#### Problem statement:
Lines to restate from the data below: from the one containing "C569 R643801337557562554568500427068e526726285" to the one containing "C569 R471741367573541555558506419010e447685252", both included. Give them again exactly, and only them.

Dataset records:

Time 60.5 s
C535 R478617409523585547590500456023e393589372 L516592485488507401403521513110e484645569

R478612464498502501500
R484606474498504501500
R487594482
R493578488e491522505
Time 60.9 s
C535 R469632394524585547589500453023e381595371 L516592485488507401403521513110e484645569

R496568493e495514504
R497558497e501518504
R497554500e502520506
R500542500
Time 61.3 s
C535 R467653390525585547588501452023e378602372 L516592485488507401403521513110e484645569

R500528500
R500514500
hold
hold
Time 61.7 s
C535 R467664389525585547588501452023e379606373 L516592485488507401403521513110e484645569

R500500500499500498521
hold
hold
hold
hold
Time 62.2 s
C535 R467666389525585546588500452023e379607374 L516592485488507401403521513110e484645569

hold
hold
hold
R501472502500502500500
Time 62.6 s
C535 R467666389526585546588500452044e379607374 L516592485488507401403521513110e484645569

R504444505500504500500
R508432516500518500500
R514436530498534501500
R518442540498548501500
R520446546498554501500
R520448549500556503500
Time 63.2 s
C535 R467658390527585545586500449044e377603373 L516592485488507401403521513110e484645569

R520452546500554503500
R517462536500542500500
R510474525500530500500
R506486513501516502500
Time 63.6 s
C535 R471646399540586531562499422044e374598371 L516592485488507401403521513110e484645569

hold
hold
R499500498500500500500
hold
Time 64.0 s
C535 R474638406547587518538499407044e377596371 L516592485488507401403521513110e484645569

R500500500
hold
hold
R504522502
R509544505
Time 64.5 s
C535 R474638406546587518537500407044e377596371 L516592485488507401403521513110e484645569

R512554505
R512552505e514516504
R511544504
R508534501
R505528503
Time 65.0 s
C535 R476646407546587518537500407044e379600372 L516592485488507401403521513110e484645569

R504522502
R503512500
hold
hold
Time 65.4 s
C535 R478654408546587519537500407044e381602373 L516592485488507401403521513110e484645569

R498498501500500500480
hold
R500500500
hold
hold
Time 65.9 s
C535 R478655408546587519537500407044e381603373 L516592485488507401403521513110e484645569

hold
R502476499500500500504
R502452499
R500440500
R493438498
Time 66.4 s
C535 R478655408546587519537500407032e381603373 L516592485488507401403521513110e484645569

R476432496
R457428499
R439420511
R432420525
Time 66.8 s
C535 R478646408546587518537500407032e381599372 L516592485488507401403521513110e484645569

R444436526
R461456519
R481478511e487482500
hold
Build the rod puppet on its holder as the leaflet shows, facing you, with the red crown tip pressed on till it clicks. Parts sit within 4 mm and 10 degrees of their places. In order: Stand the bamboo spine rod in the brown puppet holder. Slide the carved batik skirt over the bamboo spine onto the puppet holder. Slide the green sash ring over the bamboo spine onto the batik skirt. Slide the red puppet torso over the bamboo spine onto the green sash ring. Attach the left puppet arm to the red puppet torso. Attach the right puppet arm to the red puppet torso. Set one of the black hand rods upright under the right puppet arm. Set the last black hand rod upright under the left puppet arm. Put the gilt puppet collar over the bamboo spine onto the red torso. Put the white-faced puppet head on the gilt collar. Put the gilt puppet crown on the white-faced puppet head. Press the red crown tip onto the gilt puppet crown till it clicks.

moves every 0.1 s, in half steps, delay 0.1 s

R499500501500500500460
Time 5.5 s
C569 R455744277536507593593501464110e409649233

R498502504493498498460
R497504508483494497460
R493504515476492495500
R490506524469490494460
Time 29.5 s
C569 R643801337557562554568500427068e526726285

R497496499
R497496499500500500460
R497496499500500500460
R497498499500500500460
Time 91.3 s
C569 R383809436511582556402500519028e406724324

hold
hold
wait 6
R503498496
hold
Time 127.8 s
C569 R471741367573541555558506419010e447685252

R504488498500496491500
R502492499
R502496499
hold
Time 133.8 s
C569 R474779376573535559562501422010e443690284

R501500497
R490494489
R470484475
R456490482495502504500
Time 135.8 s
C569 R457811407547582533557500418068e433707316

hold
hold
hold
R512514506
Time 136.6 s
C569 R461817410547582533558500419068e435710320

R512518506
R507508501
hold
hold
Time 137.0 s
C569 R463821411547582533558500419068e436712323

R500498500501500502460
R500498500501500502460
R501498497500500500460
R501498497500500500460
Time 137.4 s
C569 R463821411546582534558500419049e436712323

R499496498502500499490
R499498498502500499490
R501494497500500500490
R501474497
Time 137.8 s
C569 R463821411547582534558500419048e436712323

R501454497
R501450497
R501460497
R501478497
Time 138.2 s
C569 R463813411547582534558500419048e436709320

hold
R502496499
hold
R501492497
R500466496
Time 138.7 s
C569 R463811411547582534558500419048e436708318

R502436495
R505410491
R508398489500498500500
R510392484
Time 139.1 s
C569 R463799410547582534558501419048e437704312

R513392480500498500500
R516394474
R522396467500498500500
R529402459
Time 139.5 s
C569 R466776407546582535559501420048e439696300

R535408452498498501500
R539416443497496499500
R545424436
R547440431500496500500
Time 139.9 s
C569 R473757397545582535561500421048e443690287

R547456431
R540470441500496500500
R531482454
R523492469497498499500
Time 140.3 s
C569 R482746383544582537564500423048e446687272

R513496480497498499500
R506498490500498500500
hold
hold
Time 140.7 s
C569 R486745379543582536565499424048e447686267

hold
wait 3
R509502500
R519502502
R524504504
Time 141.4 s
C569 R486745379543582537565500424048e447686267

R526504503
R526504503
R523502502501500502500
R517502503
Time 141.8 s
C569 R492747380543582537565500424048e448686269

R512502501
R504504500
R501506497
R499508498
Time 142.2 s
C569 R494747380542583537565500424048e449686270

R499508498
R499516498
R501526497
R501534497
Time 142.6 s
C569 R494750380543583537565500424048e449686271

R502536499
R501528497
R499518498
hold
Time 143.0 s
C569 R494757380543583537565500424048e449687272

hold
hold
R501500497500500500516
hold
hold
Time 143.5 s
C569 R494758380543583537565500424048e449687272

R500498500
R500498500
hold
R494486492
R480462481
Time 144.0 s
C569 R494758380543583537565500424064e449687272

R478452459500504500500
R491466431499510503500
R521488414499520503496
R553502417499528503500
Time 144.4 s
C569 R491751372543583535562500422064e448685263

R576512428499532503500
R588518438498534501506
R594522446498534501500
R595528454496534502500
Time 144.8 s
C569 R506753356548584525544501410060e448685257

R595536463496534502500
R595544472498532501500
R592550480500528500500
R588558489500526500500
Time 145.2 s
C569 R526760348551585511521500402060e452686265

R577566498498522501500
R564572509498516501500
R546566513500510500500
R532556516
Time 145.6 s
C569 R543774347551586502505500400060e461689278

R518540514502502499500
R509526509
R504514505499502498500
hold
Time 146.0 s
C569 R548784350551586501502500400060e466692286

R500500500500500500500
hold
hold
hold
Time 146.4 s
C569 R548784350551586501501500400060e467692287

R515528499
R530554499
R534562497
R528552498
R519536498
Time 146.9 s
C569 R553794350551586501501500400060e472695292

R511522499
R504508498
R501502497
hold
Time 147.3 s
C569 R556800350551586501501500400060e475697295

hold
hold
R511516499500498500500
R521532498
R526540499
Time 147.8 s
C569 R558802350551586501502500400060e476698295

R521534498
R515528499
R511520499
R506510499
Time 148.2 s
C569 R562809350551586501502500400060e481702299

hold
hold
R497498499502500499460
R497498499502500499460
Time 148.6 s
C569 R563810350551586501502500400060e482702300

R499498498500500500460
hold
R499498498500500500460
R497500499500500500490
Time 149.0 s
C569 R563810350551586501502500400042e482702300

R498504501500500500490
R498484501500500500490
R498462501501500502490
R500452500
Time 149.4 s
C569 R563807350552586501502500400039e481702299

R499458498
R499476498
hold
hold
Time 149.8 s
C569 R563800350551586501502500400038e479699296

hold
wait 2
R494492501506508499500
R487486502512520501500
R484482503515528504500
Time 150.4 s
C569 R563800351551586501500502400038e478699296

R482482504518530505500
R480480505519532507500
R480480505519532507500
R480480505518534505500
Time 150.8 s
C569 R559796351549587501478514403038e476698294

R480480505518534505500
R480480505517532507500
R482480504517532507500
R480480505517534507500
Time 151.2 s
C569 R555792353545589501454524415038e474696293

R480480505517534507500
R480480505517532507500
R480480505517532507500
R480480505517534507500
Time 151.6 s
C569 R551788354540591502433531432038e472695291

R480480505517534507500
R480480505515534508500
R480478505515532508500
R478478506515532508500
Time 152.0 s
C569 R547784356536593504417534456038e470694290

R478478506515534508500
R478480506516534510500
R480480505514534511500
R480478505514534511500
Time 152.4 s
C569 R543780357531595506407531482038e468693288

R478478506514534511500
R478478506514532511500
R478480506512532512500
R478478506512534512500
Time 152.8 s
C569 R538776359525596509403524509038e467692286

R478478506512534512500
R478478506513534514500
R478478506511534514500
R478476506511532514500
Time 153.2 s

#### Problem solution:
C569 R643801337557562554568500427068e526726285

R497496499
R497496499500500500460
R497496499500500500460
R497498499500500500460
Time 91.3 s
C569 R383809436511582556402500519028e406724324

hold
hold
wait 6
R503498496
hold
Time 127.8 s
C569 R471741367573541555558506419010e447685252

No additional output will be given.